Taking stock of the History of Desire in India with Madhavi Menon

 Taking stock of the History of Desire in India with Madhavi Menon

Shreya Garg

What is history? Is it relevant? Does it help to understand how far we have progressed? Well, maybe the answer is yes to all. But can it also help understand how lamentably we have regressed? To this too, the answer could be yes.

Prof Madhavi Menon’s latest book, Infinite Variety: A History of Desire in India, presents a multifaceted history of desires in India. It is an unconventional subject and the content of the book will entice many readers for its esoteric and informative content. It is a must read for all of us in order to juxtapose the current state of desire in India today with desires in India’s past.

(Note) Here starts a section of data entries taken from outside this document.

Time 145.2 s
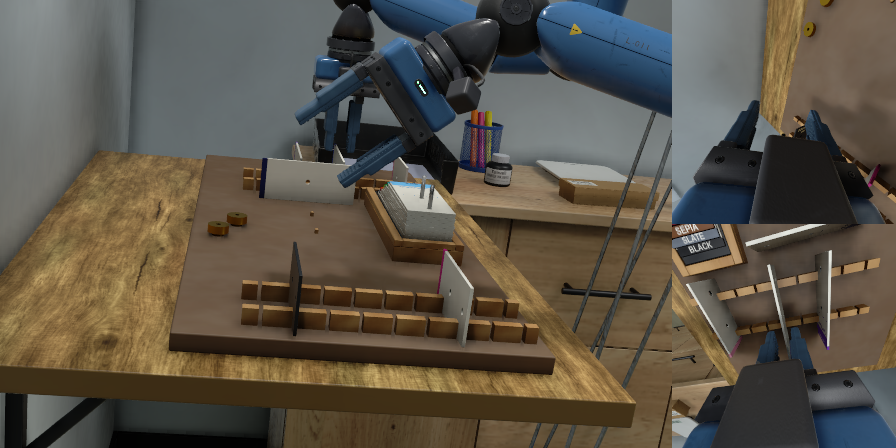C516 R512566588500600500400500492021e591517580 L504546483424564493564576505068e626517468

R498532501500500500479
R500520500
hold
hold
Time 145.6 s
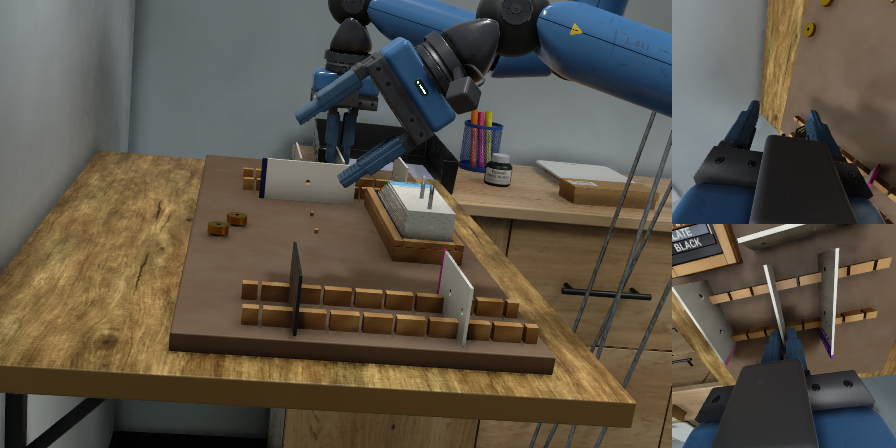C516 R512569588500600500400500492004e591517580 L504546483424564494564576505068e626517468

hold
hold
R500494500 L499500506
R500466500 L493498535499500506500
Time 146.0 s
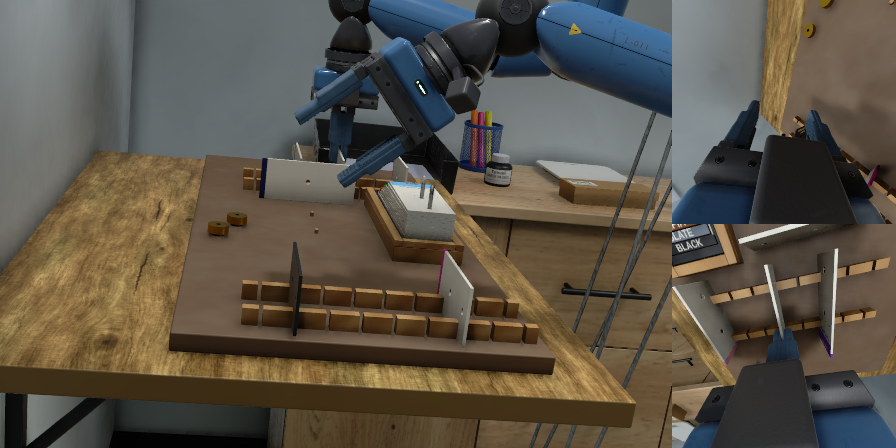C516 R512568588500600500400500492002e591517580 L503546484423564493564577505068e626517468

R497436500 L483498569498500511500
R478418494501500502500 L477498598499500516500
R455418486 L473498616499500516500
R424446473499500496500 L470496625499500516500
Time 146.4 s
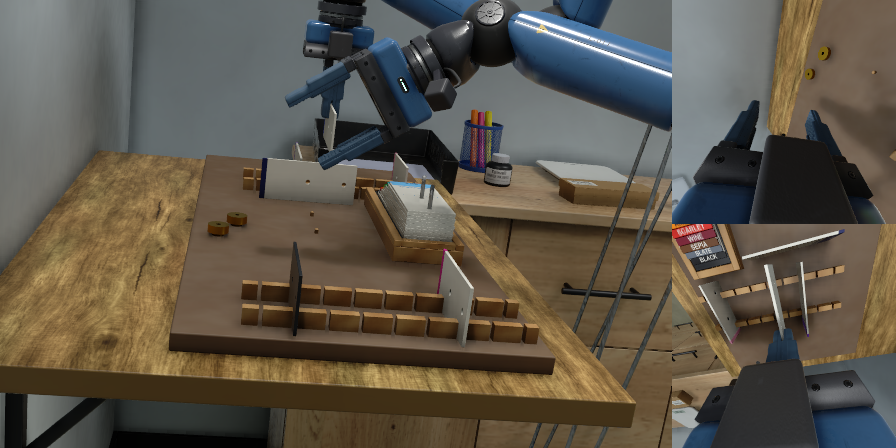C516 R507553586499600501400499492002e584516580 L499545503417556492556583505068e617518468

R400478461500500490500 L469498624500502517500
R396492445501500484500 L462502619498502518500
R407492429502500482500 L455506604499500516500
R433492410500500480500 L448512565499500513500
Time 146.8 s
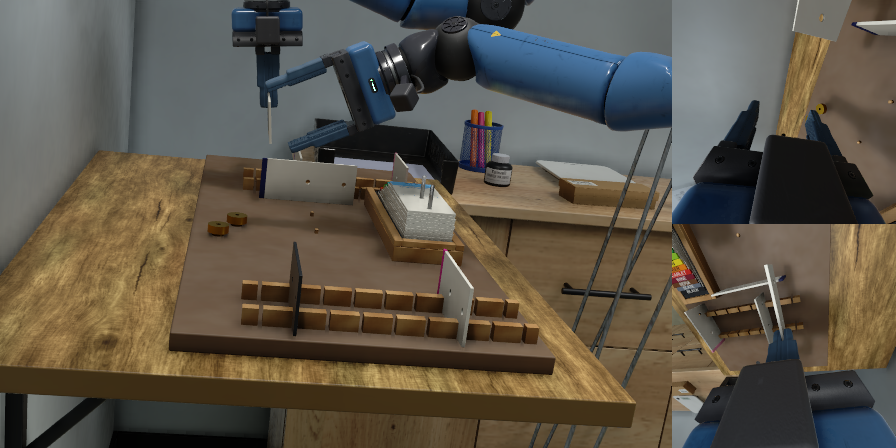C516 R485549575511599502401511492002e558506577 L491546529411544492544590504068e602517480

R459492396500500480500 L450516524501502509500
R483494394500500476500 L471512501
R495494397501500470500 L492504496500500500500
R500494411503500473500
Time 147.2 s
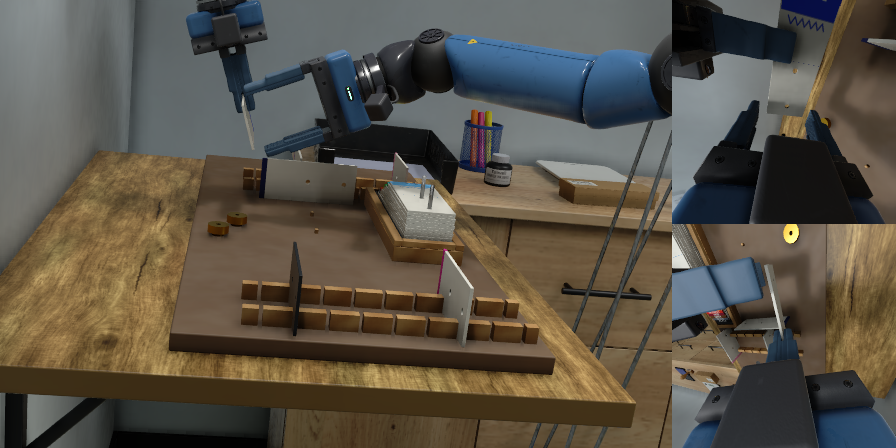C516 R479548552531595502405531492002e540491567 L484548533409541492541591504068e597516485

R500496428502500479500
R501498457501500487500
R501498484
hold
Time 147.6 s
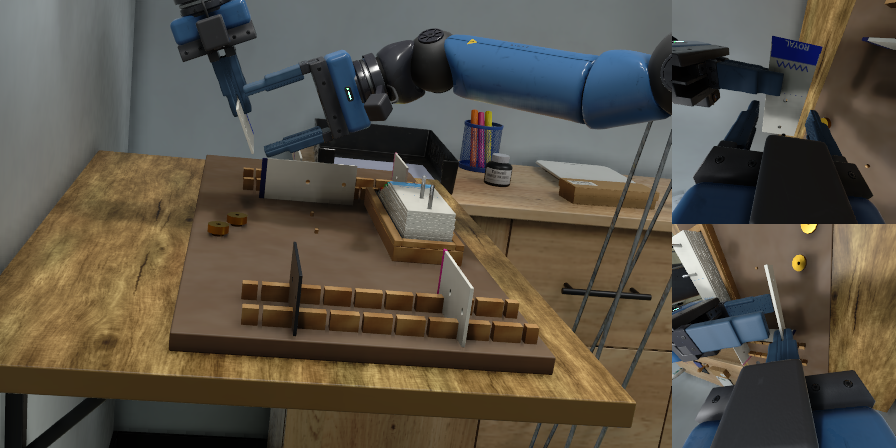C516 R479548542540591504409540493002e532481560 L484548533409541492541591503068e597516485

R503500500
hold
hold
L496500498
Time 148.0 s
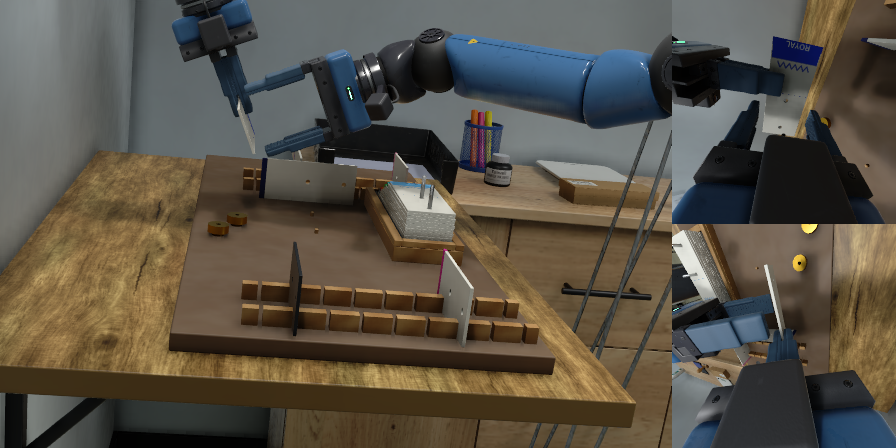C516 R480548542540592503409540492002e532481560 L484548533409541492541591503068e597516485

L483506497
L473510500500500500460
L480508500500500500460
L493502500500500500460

What prompted Prof Menon to write on the subject of desire? “I have worked on this subject for my entire career, and hence it is not a new subject for me. It has always interested me because it exceeds identities. When you are growing up as a woman in India, though I guess it is true for everyone growing up in any part of the world, you realise you are constantly made aware of the limitations of identity. What you also start to notice is that everything that is supposed to be a part of your identity are not the things that you necessarily identify with,” she says.

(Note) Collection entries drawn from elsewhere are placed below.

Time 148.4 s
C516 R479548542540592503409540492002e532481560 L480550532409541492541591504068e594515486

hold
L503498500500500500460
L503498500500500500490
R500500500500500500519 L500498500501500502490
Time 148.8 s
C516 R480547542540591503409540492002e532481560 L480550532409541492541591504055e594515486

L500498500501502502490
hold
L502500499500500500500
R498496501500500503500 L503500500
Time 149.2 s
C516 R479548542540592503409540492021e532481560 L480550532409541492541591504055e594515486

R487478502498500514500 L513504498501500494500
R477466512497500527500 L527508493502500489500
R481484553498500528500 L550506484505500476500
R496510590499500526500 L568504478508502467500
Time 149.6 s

Purity vs impurity: What would you choose?
We Indians are obsessed with positive words and their seemingly positive connotations. Never once do we really bother to look further than the deeply entrenched meanings ingrained in our heads to discover not only the prejudice with which some words are used but also the grotesque narrative built with ab overemphasis on such words. This startling realisation occurred when Prof Menon talks about her perception as to how she views the binary of pure and impure. One would prima facie think of purity as a word with a positive connotation and impurity alluding to a negative connotation, which is why her extolling the impurity of desire could be confusing.

She vehemently explains how we must contest the value-based differentiation between the two words, “I don’t like purity.We live in a time where purity is being used as a stick to beat up people and that gives you a sense of the politics of purity, which is always a politics that says I am more pure than you. It is a very caste related purity which talks about the purity of an upper caste and impurity of a lower caste; gender inflected purity which talks about men as pure and women as impure. In fact, throughout history impurity has always been used as a weapon with which to beat up people.”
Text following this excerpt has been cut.